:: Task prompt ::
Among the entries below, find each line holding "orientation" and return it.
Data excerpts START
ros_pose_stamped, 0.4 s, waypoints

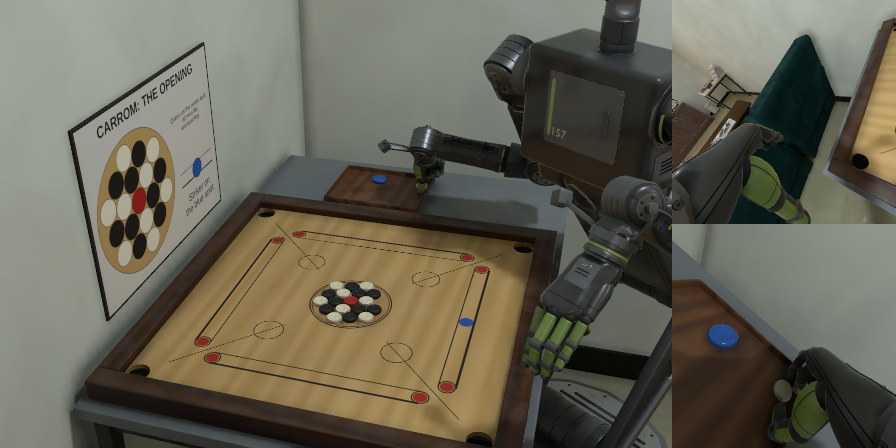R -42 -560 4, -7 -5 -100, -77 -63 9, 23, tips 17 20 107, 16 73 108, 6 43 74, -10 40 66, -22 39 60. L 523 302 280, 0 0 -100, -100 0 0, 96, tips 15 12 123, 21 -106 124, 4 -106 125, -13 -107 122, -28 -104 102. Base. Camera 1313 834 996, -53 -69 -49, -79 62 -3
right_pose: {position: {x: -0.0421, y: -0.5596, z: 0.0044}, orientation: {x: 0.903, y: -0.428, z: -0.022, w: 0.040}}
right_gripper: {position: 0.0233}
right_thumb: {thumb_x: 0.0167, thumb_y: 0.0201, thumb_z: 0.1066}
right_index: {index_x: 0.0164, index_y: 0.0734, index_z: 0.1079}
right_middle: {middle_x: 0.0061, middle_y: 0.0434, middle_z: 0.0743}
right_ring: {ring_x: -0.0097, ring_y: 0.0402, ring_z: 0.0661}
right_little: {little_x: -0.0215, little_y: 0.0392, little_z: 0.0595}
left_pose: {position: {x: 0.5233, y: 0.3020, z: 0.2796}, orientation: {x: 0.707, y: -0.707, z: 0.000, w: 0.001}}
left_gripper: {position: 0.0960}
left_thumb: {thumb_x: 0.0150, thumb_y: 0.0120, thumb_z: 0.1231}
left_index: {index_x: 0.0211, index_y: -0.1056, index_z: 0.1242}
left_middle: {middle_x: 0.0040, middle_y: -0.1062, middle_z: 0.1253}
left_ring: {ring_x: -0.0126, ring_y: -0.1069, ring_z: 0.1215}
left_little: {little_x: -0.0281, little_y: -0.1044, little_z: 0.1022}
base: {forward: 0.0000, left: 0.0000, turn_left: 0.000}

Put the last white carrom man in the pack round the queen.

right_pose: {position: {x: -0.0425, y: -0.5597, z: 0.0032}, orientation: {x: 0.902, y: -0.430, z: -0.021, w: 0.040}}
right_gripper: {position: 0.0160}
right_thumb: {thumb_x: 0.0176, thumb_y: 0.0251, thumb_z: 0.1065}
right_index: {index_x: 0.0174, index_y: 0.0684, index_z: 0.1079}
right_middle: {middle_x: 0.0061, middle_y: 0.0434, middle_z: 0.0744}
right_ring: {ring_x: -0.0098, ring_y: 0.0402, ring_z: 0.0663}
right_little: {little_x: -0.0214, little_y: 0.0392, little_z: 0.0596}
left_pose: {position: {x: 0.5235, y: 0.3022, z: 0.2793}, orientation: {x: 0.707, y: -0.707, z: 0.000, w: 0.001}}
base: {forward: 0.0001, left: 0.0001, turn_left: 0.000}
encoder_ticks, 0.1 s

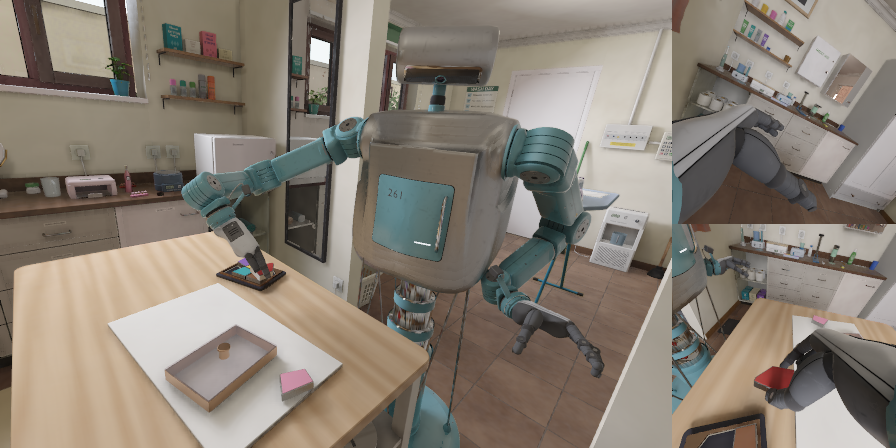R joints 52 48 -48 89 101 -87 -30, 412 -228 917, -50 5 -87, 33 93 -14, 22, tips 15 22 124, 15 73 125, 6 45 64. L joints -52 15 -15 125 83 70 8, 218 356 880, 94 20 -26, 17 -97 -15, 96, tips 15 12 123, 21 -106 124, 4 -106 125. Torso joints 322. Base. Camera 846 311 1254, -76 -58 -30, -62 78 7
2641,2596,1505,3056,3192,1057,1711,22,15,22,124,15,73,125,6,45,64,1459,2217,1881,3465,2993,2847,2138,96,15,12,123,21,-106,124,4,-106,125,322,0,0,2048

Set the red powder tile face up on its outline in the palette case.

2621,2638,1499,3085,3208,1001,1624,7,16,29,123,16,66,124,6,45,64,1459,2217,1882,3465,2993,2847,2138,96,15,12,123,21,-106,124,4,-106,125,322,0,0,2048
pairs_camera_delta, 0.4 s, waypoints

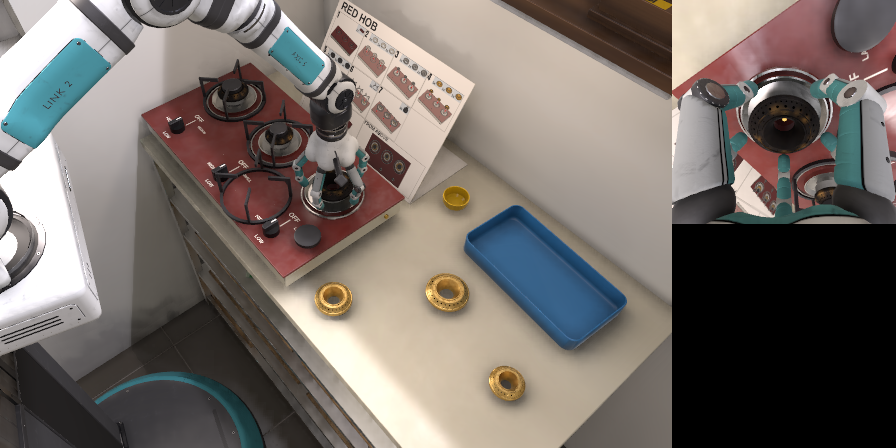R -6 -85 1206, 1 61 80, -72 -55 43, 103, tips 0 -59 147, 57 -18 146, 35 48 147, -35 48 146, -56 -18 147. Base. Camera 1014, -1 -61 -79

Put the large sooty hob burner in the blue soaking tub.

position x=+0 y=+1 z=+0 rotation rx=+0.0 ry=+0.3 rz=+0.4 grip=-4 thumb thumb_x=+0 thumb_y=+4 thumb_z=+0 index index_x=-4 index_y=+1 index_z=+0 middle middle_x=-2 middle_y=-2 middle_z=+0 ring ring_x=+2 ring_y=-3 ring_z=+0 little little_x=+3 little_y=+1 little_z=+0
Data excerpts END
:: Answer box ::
right_pose: {position: {x: -0.0421, y: -0.5596, z: 0.0044}, orientation: {x: 0.903, y: -0.428, z: -0.022, w: 0.040}}
left_pose: {position: {x: 0.5233, y: 0.3020, z: 0.2796}, orientation: {x: 0.707, y: -0.707, z: 0.000, w: 0.001}}
right_pose: {position: {x: -0.0425, y: -0.5597, z: 0.0032}, orientation: {x: 0.902, y: -0.430, z: -0.021, w: 0.040}}
left_pose: {position: {x: 0.5235, y: 0.3022, z: 0.2793}, orientation: {x: 0.707, y: -0.707, z: 0.000, w: 0.001}}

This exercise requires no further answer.